Big Data is Dead - notes.a10y.dev

#reading-list **URL:** https://www.youtube.com/watch?v=lisIQ9ohU8g ## Summary - Presenter: Jordan Tigani, co-founder of MotherDuck (DuckDB). Former lead engineer on BigQuery, SingleStore - Since the 2000’s, Big Data has dictated the design of data systems. - Big Data as an idea is flawed for several reasons: - 90th percentile of users of BigQuery were using working set of <100MB - Scale out used to be cheaper than Scaling up. Now, baseline machines are 32x more powerful, and in cloud buying 2 machines is same price as buying one machine w/2x the power - Big Data is a liability financially (storing everything forever is scary) and legally (GDPR means you need to know everything in your warehouse. You need retention policies to avoid keeping confidential/sensitive data that could be subpoenaed). - As machines have gotten more memory to fit most working sets and standard hw becomes more powerful, moving data to compute is actually often cheaper now than moving compute to data. - DuckDB provides an analytic DB as a library. Users can embed this in scripts, run on laptop, run on cloud hosts, run on-prem, etc.

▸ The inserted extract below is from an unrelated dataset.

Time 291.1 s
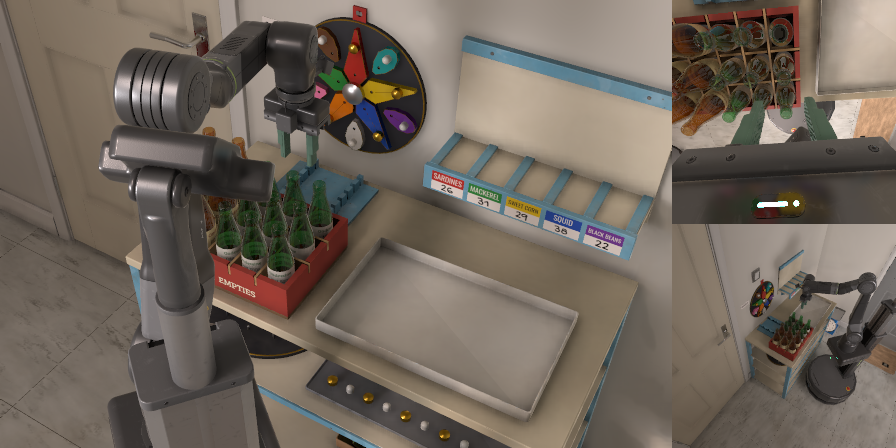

The query engine makes use of the benefits of modern hardware such as SIMD, large memories, new columnar formats, to less expensive form-factors - **Duffy Editorial**: all of these things are true, and it’s great to get something that’s Spark-qualtiy as a query executor without needing all of Spark (which is heavyweight, even if you’re running a local cluster). But, most of the value is downstream of Big Data. DuckDB is only going to be valuable if it unlocks totally new ways of working with data–which things like WASM embedding that enable new form factors for distributing compute may do.